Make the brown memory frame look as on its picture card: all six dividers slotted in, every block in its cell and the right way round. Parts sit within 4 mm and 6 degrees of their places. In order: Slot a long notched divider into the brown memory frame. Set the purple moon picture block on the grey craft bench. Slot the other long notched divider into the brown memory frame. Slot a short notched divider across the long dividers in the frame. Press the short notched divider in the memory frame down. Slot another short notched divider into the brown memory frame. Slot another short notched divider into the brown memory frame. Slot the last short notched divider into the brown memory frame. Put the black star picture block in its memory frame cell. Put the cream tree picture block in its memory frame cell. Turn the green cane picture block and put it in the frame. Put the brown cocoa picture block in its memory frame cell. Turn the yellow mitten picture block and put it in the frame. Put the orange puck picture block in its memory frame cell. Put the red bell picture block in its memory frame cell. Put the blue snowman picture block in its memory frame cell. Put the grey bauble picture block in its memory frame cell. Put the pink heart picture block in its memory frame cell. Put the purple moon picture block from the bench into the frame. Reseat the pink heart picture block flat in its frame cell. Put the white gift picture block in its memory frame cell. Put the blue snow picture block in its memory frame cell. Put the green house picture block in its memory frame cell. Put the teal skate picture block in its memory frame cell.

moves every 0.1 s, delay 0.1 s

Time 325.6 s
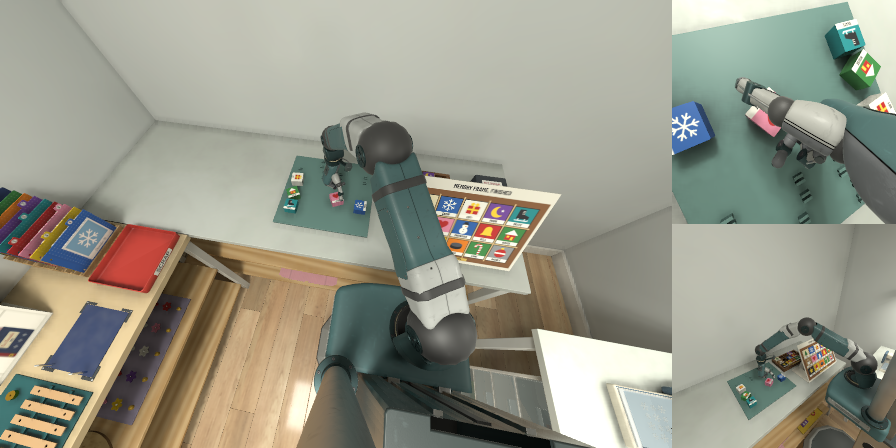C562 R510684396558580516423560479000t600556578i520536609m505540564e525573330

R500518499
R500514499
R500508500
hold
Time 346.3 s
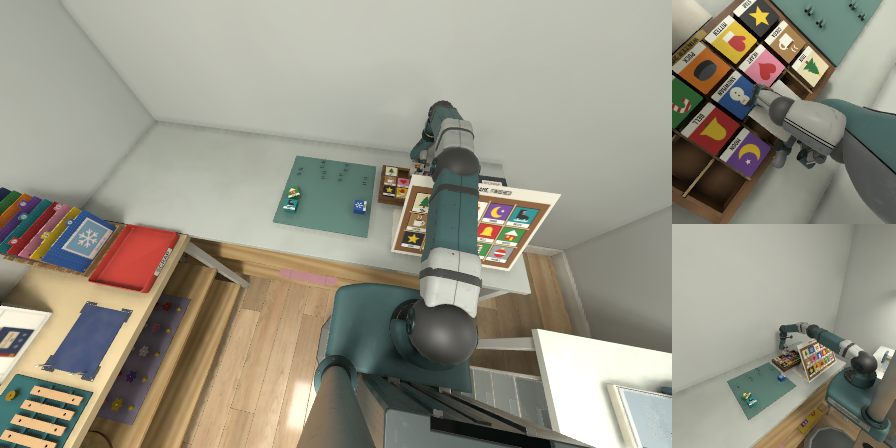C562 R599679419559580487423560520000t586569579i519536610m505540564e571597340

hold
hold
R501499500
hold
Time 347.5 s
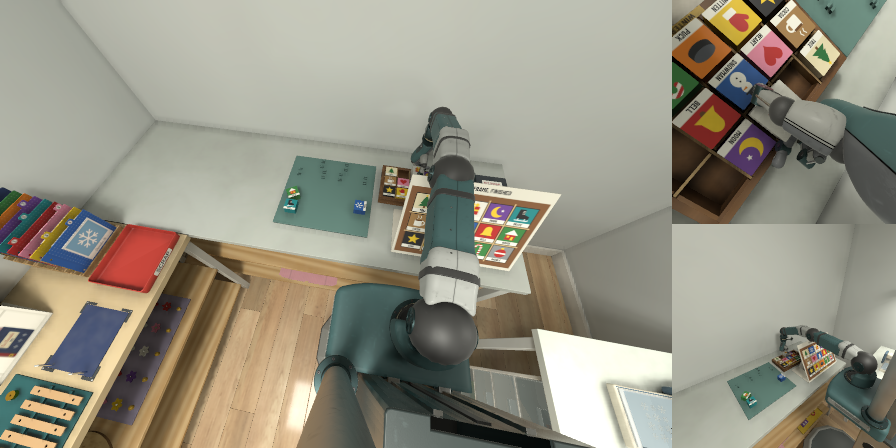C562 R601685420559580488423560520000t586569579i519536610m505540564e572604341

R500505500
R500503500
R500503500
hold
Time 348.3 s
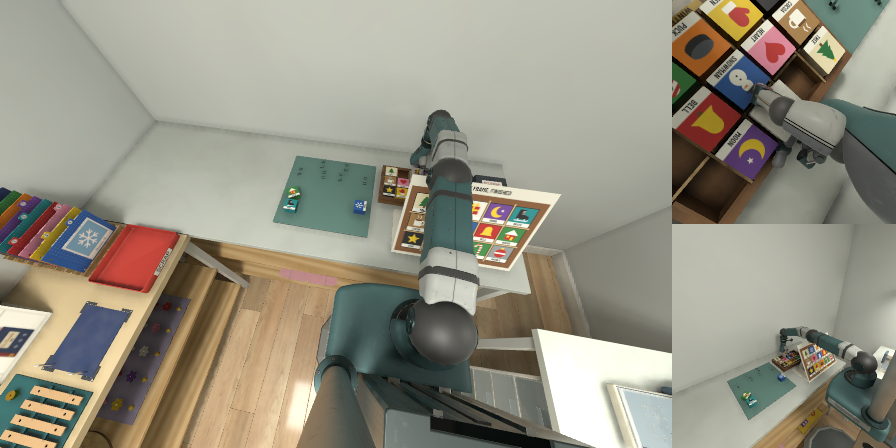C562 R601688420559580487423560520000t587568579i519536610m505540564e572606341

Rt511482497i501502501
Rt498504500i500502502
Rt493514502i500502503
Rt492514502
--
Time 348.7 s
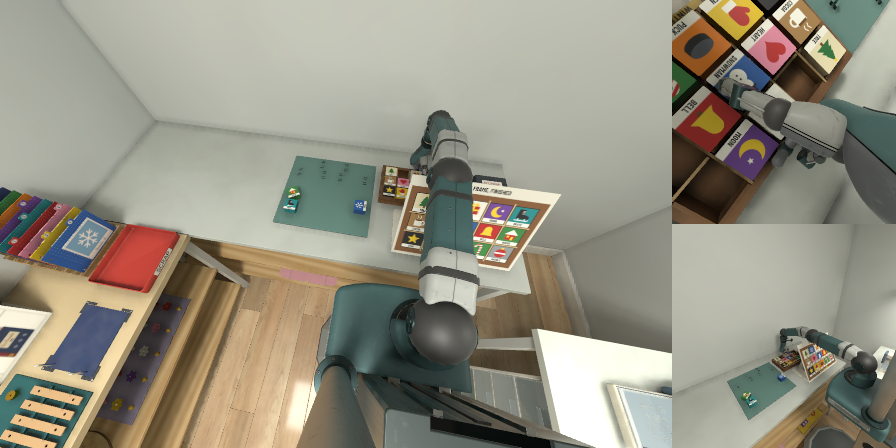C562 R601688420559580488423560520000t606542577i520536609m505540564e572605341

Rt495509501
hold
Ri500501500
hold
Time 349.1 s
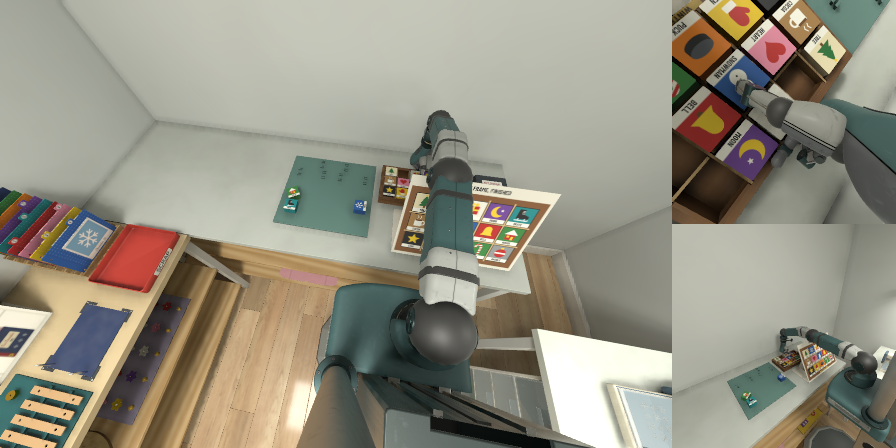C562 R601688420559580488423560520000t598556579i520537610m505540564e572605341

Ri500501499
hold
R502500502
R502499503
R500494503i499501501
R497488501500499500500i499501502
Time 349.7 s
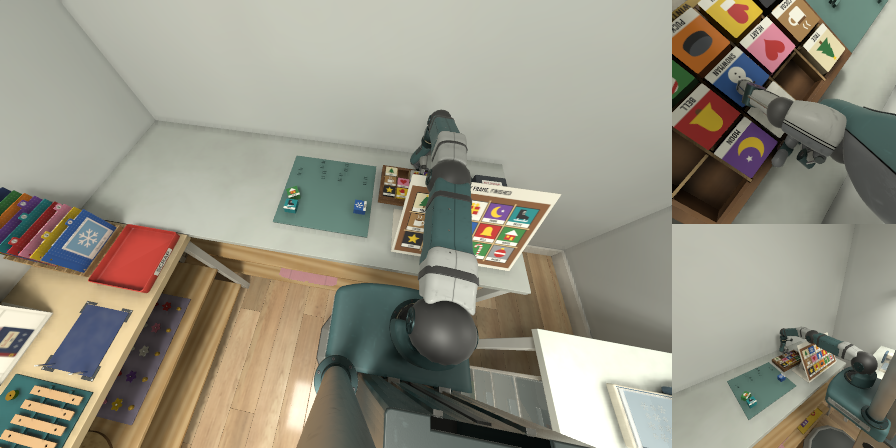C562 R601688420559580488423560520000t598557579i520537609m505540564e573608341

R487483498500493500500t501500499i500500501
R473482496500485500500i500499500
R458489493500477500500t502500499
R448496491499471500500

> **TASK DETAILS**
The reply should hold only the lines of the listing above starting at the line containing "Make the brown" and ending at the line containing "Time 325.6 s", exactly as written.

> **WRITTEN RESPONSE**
Make the brown memory frame look as on its picture card: all six dividers slotted in, every block in its cell and the right way round. Parts sit within 4 mm and 6 degrees of their places. In order: Slot a long notched divider into the brown memory frame. Set the purple moon picture block on the grey craft bench. Slot the other long notched divider into the brown memory frame. Slot a short notched divider across the long dividers in the frame. Press the short notched divider in the memory frame down. Slot another short notched divider into the brown memory frame. Slot another short notched divider into the brown memory frame. Slot the last short notched divider into the brown memory frame. Put the black star picture block in its memory frame cell. Put the cream tree picture block in its memory frame cell. Turn the green cane picture block and put it in the frame. Put the brown cocoa picture block in its memory frame cell. Turn the yellow mitten picture block and put it in the frame. Put the orange puck picture block in its memory frame cell. Put the red bell picture block in its memory frame cell. Put the blue snowman picture block in its memory frame cell. Put the grey bauble picture block in its memory frame cell. Put the pink heart picture block in its memory frame cell. Put the purple moon picture block from the bench into the frame. Reseat the pink heart picture block flat in its frame cell. Put the white gift picture block in its memory frame cell. Put the blue snow picture block in its memory frame cell. Put the green house picture block in its memory frame cell. Put the teal skate picture block in its memory frame cell.

moves every 0.1 s, delay 0.1 s

Time 325.6 s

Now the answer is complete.